Ichiro esperou que Daisuke se acalmasse para tentar soltá-lo, mas o garoto já tinha usado quase 100% do chakra, não conseguia ficar em pé com facilidade. Ichiro também ordenou que Katsu desfizesse seu jutsu, liberando Kinai da prisão de cordas.

A menina que estava ajoelhada, encolhida entre suas pernas se manteve na mesma posição, petrificada pelo tamanho stress. 



– Essa foi a última luta, pessoal! Estão todos liberados. – Masaru declarou. Ainda assim, as crianças mal conseguiam se mexer! Todos estavam espantados com o que tinham acabado de ver! – Não ouviram o que falei?! Ou preferem limpar as salas de treinamento?



No num piscar de olhos a sala ficou vazia. Todos começaram a correr rapidamente, como o esperado. Masaru ordenou que Katsu, Kami, Yue e Yuki também se retirassem. Os quatro saíram em silêncio curiosos para saber o que aconteceria ali.

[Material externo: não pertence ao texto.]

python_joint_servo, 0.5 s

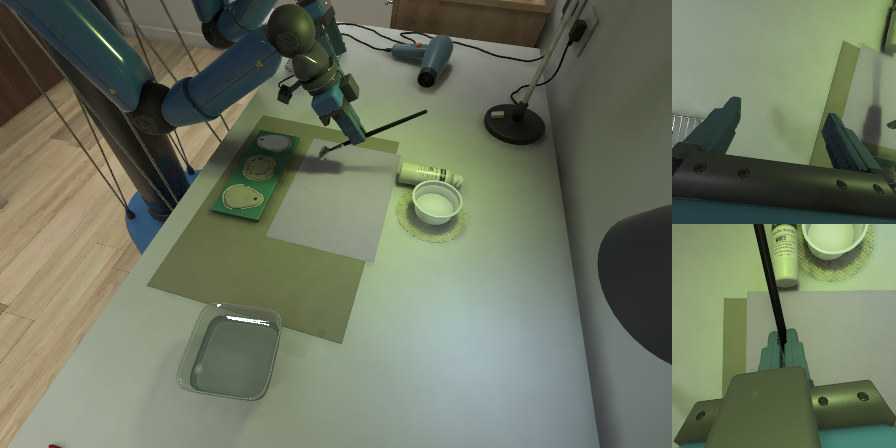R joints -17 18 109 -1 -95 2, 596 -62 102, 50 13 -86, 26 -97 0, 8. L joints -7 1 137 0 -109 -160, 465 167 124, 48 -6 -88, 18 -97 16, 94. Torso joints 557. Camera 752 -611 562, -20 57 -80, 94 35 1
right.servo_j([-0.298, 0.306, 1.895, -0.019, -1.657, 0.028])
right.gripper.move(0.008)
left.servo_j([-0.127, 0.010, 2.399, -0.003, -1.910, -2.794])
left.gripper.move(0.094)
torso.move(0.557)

Masaru se aproximou da Kinai e se abaixou para fazer uma breve análise da situação dela. A menina estava tremendo e respirando forte, de cara Masaru já havia percebido o óbvio.


Ela não estava nada bem.

Ele chamou seu nome suavemente, esperando uma resposta, mas Kinai não se moveu, nem abriu a boca pra nada. Ela permaneceu inerte, ajoelhada, com a cabeça apoiada no chão. Nenhuma resposta.

Masaru tocou em seu ombro e o apertou levemente esperando pelo menos um reflexo de defesa ou algo do tipo, mas nada também.

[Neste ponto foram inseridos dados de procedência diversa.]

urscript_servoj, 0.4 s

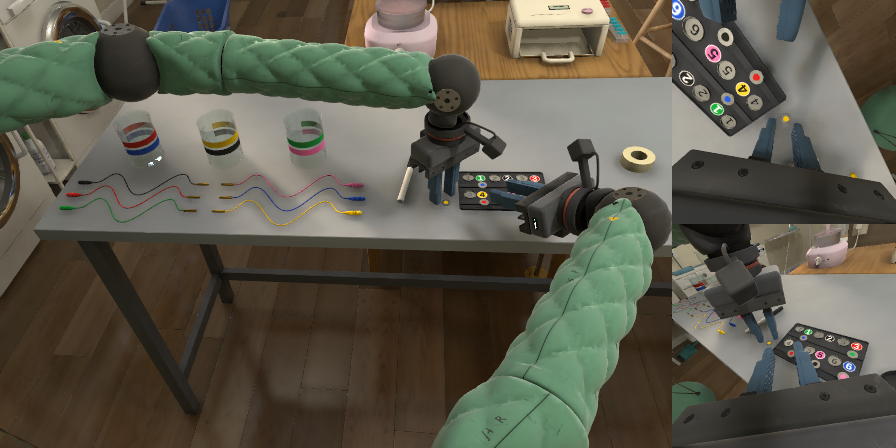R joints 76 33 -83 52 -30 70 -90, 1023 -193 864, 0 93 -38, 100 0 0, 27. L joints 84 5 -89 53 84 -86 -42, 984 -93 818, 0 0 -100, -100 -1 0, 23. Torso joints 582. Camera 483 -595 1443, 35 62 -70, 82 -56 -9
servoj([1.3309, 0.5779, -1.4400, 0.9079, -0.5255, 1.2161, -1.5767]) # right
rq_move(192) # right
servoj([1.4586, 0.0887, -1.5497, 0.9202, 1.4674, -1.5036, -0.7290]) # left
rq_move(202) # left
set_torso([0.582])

Daisuke observava a cena sonolento devido à perda de chakra. Ele sentia uma incrível sensação de missão cumprida, sentia-se como um herói, como um vingador dos seus amigos.

Ele esperava ver Hozumi horrorizado, com raiva ou remorso pela dor da filha, mas… Ele parecia estar tranquilo, sentado na mesa, escrevendo em algumas folhas de papel. Como se nada tivesse acontecido, como se Kinai não fosse nem conhecida dele. Daisuke observava a cena com raiva, ele não fez aquilo à toa!!



– Ela vai ficar bem. – Masaru afirmou duvidando das suas próprias palavras. – Só está exausta… Não deve ter tido uma boa noite de sono. – Masaru comentou, fixando o olhar em Daisuke.



Será que ele sabia da conversa entre as duas crianças na noite anterior?


Devagar, Masaru a tirou da posição que estava e a pôs em seu colo, pondo o rosto da menina próximo ao seu próprio pescoço.



– Pela cara, já dá pra perceber que foi uma luta bem difícil pra ela… – Masaru comentou. – Você tem sorte, garoto.

– Leve-a para a sala daquela iryō-nin de cabelo rosa… Esqueci o nome… – Ichiro ordenou, tentando lembrar o nome da ninja médica.

– Tudo bem. – Masaru afirmou, levantando-se e ajeitando o pequeno corpo em seus braços. Ele deu as costas, após reprovar Daisuke com o olhar novamente e desapareceu.

– Leve-o também, Ichiro. Ele quase esgotou suas reservas de chakra. Foi por pouco… – O ninja do Byakugan suspirou. – Depois leve-o para seu quarto para descansar.

– Certo.

– Creio que eu terei que reunir os outros… Temos um grande problema nas mãos.


Notas Finais


É...
Daisuke quase zera seu fluxo de chakra. Se isso acontecesse, teríamos dois corpos para enterrar. Mas, e agora? Hozumi não pareceu se importar muito... Será que valeu a pena ferir Kinai? O que vocês acham que vai acontecer com os dois?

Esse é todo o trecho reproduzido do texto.